Medications That Raise Heart Rate

Several categories of prescription and over-the-counter drugs can increase your pulse as a side effect. Bronchodilators used for asthma, ADHD medications, certain antidepressants, antipsychotics, and even common decongestants like pseudoephedrine all have the potential to speed up your heart. Corticosteroids, sometimes prescribed for inflammation or autoimmune conditions, can do the same. If your pulse rate climbed after starting a new medication, that’s a strong clue. Don’t stop a prescribed drug on your own, but it’s worth a conversation about whether an alternative exists.

Fever and Infection

When your body fights an infection, your metabolic rate rises. For every degree Fahrenheit your temperature climbs above normal, your heart rate increases by roughly 10 bpm. This is a normal physiological response: your immune system needs more oxygen and nutrients delivered to tissues, and your heart speeds up to meet that demand. A pulse that normalizes as your fever breaks is generally not a concern on its own.

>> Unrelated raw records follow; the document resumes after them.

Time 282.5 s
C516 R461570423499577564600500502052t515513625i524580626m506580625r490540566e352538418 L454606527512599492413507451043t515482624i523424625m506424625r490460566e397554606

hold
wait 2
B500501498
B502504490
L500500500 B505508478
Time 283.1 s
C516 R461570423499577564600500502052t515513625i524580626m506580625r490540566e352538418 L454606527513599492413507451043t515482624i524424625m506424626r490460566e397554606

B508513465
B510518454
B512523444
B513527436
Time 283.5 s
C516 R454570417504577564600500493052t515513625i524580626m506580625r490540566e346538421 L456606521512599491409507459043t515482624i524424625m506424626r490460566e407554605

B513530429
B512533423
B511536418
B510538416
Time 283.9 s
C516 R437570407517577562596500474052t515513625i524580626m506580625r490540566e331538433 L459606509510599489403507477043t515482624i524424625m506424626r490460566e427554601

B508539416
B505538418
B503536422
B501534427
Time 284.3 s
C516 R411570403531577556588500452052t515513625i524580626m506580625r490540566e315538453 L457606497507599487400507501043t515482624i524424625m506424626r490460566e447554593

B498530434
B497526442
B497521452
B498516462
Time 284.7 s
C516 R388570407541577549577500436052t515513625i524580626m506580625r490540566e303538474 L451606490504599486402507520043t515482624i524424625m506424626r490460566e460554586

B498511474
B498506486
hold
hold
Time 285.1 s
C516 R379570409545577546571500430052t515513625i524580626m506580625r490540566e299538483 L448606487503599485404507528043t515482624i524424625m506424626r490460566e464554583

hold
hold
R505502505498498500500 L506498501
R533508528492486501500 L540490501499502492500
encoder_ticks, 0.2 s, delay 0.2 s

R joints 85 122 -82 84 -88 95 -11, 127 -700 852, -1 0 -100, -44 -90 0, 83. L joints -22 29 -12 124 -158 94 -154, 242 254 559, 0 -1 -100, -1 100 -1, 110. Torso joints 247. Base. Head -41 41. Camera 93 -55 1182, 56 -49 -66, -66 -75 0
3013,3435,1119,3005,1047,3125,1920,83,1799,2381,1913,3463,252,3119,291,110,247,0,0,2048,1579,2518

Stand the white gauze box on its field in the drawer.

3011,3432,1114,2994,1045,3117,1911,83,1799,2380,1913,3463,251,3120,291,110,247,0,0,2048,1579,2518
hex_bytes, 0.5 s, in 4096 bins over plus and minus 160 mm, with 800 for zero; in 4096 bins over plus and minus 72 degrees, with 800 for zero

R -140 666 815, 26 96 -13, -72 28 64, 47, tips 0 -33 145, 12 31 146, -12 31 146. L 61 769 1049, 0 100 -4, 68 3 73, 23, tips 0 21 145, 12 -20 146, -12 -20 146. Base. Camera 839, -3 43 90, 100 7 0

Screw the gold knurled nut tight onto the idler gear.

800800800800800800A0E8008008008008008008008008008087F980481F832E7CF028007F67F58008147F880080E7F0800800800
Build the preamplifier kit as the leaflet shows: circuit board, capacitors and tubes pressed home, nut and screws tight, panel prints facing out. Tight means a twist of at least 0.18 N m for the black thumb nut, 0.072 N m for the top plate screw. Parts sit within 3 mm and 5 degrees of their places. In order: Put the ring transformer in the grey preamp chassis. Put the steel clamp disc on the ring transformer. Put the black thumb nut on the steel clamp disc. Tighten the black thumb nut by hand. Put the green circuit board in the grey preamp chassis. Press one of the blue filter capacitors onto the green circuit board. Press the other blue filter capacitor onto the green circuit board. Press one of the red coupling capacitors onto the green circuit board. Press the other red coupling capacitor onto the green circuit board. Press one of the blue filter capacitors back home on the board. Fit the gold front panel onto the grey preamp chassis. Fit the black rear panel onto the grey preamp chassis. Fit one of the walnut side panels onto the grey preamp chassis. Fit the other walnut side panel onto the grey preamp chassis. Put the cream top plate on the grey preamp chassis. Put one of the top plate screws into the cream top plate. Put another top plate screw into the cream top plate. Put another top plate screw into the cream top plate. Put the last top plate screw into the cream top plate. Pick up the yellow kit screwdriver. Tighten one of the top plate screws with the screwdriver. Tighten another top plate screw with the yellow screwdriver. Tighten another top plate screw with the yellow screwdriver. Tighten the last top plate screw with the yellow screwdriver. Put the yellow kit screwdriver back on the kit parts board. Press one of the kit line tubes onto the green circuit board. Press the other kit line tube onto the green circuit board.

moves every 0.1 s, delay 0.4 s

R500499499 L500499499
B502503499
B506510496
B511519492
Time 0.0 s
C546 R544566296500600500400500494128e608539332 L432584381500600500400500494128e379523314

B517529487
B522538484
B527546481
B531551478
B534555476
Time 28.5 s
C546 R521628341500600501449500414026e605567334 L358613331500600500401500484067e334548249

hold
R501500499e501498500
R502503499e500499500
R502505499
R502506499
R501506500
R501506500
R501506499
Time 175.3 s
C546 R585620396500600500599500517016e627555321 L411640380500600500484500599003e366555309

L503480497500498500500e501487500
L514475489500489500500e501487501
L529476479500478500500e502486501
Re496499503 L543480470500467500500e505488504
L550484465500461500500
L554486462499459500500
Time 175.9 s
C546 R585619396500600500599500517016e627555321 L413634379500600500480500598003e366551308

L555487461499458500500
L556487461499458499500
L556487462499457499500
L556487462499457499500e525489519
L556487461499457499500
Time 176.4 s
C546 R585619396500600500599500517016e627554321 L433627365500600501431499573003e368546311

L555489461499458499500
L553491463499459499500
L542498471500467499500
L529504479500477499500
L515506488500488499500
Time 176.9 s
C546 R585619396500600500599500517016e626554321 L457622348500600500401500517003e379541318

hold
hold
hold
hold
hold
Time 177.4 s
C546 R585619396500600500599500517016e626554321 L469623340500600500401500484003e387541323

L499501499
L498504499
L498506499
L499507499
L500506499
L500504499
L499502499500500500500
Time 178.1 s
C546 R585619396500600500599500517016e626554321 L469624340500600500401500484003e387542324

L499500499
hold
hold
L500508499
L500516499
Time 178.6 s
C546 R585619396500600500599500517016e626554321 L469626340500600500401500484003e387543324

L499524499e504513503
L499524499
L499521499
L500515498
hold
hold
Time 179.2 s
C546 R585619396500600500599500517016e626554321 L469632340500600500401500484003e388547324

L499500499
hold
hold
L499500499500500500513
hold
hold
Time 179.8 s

Lack of Sleep and Physical Deconditioning

Chronic sleep deprivation keeps your stress hormones elevated, which in turn keeps your heart rate higher than it should be. Even one night of poor sleep can raise your resting pulse the next day. Physical fitness also plays a direct role. People who are sedentary tend to have higher resting heart rates because their hearts pump less blood per beat, requiring more beats to circulate the same volume. Regular aerobic exercise gradually lowers your resting pulse by making each heartbeat more efficient. Well-trained endurance athletes often have resting rates in the 40s or 50s.

Heart Rate by Age

What counts as “high” depends on your age. Newborns normally have heart rates between 100 and 205 bpm, which would be alarming in an adult but is perfectly healthy for an infant. The range gradually narrows as children grow: toddlers typically fall between 98 and 140, school-age children between 75 and 118, and by adolescence the adult range of 60 to 100 bpm applies. If you’re evaluating a child’s pulse, use age-appropriate ranges rather than the adult threshold of 100 bpm.

When a High Pulse Rate Is Dangerous

A temporarily elevated heart rate from exercise, caffeine, or a stressful moment is almost always harmless. The situations that warrant urgent attention are different: a resting pulse above 100 that persists without an obvious cause, a heart rate accompanied by chest pain or pressure, fainting or near-fainting, severe shortness of breath, or a pulse that feels chaotic and irregular rather than just fast. These combinations can signal a heart rhythm disorder, a blood clot, or another condition where the fast rate itself starts to damage the heart if it continues unchecked.